The second important consideration in determining which markets to day trade is volatility. Not all traders think of volatility in the same operational way as I do. For the purposes of this discussion, I consider volatility to mean "large trading range" on any given day. Preferably, the market you are considering for day trading should have, at the very minimum, a recent history of fairly large trading ranges. Given that dollar values for different markets are based on contract specifications and tick value, the best way to determine volatility's to convert the daily trading range into dollars, rather than to make comparisons based on points.

Here are a few examples that will illustrate my point about volatility very clearly. First, let's consider the example of Eurodollar futures. Assume that the market trades in a range of 20 points in 1 day. In this example, a range of 20 points in 1 day multiplied by 25 dollars per point equals $500. Deducting the cost of commissions, assuming slippage on entry and exit, the bottom-line or net profit, assuming one could capture most of the daily trading range, might only be 15 ticks. The end result would be a net profit of only $375. Given that Eurodollar futures' trading range is considerably less than 20 points, you can see that it is unfeasible to day trade the Eurodollar futures market unless you are a floor broker.

On the other hand, consider the case of Treasury bond futures. The average daily trading range in this market is frequently 25 ticks.
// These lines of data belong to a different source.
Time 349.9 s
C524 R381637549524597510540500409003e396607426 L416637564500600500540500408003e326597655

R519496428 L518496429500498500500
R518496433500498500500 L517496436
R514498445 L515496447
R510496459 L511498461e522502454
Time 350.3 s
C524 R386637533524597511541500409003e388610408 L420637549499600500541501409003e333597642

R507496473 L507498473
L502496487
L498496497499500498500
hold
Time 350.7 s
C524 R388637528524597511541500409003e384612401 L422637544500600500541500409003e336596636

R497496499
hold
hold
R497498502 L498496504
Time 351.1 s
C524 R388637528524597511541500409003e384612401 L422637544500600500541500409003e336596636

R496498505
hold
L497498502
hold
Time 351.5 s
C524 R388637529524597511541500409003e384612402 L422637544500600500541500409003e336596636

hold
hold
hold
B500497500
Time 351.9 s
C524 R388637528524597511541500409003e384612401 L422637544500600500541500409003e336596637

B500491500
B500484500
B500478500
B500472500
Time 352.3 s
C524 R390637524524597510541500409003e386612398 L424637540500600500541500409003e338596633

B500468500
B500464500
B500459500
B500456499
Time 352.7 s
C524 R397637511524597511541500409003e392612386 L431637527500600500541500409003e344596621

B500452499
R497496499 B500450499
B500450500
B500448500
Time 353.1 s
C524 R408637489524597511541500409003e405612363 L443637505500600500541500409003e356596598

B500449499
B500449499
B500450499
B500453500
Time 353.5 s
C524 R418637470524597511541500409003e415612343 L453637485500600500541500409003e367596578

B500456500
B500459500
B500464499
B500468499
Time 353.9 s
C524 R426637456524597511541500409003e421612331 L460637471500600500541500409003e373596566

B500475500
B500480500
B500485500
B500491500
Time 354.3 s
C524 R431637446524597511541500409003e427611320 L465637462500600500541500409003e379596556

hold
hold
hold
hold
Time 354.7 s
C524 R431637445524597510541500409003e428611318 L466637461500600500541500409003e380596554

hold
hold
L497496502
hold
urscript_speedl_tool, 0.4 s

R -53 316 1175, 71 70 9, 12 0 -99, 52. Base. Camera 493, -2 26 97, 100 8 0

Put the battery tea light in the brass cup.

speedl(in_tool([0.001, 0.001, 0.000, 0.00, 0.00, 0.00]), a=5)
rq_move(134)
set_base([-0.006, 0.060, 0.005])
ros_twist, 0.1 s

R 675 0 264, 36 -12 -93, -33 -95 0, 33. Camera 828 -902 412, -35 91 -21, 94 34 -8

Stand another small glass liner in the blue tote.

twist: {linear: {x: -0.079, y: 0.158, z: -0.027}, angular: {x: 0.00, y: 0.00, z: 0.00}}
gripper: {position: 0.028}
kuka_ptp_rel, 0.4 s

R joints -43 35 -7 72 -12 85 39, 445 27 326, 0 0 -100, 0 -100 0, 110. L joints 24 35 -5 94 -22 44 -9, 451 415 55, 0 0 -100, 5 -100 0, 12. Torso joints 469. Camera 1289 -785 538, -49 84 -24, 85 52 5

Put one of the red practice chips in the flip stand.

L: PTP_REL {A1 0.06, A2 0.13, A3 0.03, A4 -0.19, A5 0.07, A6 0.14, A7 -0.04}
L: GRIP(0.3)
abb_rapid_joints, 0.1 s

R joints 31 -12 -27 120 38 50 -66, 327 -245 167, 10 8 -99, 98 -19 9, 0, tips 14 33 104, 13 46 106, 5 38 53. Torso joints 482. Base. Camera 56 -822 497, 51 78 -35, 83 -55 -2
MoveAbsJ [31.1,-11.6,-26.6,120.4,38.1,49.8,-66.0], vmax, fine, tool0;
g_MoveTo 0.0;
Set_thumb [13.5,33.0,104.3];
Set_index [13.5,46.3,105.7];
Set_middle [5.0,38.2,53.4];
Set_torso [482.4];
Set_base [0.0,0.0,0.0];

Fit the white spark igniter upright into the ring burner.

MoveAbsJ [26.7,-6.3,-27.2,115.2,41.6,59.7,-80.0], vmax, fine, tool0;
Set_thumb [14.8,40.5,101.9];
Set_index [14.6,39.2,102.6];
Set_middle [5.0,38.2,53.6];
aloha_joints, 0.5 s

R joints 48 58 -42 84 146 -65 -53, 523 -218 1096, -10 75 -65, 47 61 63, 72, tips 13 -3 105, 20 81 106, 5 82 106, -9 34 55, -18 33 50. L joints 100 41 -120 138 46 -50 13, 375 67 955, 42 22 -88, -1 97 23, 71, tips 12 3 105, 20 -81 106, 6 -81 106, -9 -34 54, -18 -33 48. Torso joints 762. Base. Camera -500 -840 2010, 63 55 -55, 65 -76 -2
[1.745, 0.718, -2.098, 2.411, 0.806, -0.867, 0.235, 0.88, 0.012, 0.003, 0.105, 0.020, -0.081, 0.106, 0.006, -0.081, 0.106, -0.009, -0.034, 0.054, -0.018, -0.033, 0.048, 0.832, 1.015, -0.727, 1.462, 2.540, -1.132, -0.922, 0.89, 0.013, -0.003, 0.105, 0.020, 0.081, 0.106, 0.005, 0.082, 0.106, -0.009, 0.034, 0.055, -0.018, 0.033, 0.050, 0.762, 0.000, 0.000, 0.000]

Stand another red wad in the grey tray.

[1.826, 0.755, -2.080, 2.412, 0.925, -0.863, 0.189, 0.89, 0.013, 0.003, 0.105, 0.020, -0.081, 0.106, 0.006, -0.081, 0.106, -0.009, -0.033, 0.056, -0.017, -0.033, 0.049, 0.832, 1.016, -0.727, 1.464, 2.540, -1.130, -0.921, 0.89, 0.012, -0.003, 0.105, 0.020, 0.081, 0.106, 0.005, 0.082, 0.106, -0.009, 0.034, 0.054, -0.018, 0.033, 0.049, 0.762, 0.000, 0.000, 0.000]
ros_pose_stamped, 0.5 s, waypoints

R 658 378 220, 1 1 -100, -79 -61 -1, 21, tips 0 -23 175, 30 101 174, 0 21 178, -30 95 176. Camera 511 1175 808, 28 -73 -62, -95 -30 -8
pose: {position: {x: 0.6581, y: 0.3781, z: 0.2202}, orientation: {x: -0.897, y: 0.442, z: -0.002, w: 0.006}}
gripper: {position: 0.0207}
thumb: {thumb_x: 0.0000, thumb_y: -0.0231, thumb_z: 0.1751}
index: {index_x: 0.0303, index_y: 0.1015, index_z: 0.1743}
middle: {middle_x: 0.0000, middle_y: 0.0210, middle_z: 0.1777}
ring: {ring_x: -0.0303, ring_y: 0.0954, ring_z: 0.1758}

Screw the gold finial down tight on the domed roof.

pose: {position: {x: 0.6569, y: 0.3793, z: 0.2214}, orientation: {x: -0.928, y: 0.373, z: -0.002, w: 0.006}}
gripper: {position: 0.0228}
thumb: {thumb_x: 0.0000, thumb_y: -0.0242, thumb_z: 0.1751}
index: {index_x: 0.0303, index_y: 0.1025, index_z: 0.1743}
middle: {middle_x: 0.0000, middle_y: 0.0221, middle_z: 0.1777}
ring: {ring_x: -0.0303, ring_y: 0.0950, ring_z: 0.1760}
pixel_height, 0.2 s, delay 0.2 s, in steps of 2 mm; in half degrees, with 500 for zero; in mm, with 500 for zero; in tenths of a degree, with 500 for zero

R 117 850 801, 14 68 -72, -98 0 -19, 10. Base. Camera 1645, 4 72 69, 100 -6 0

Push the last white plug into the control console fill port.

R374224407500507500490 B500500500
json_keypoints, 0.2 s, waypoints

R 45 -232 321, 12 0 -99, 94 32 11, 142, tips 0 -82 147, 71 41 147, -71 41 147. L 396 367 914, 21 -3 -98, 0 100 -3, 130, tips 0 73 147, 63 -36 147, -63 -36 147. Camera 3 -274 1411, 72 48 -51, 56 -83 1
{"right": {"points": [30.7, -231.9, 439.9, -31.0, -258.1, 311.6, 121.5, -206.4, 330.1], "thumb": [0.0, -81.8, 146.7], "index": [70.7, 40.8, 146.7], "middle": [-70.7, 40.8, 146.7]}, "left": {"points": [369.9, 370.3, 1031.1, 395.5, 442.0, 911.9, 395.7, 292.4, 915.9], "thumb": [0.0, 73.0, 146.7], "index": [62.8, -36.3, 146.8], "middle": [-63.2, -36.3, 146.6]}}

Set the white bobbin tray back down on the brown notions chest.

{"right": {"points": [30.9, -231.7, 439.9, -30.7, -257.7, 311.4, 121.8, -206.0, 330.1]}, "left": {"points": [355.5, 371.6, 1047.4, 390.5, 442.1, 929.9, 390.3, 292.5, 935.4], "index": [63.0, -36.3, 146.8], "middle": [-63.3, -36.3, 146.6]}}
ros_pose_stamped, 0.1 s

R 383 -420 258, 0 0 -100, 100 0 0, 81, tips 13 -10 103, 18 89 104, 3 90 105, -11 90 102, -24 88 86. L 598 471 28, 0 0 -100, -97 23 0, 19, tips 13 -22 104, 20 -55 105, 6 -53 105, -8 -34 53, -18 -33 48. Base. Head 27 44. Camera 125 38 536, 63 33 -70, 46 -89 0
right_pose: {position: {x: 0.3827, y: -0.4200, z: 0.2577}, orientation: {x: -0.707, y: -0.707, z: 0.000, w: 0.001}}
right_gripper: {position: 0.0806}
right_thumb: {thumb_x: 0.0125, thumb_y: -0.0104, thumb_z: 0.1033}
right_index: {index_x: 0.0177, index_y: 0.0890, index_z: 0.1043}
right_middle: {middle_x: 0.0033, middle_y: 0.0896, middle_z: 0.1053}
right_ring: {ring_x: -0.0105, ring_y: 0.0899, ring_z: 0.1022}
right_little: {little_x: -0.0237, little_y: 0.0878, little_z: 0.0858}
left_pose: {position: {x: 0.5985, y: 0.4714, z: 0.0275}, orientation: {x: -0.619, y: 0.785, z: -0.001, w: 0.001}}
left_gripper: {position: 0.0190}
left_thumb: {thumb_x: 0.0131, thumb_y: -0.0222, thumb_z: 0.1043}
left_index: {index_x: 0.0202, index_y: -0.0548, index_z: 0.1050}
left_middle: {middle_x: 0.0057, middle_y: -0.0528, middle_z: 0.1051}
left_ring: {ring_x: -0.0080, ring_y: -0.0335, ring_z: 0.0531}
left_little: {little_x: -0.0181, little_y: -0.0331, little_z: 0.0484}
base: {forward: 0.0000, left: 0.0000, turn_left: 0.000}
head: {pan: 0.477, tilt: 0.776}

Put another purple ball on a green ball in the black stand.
At approximately $32 per tick, a 25-tick daily trading range is approximately $900. This is a very respectable trading range for day traders and is certainly much more palatable and workable than the $375 trading range given in the Eurodollar example above.

The quintessence of all day-trading markets at the time this book is being written is, of course, the S&P 500. Rarely a day goes by without S&P trading in a range of less than 600 points. This represents a sizable dollar amount. Clearly the S&P 500 futures market is the preeminent day traders market. The good news is that S&P 500 futures are not only volatile but also show large trading volume each day. It is this combination that makes the S&P 500 market ideal for day traders.

The Double-Edged Sword

As you can clearly see, the ideal market for day traders is the market that has both range and volatility. Both elements must be present in sufficient degree in order to make day trading viable as well as potentially profitable. The successful day trader, however, must always bear in mind that volatility and trading volume constitute a double-edged sword. While they help create day-trading opportunities, they are also responsible for the wide trading swings that frequently cause day traders to take losses. Volatile markets "giveth and taketh away." Just as a volatile market will help the day trader by presenting opportunities, volatility will also create price swings that have the potential to cause losses by hitting your stop losses.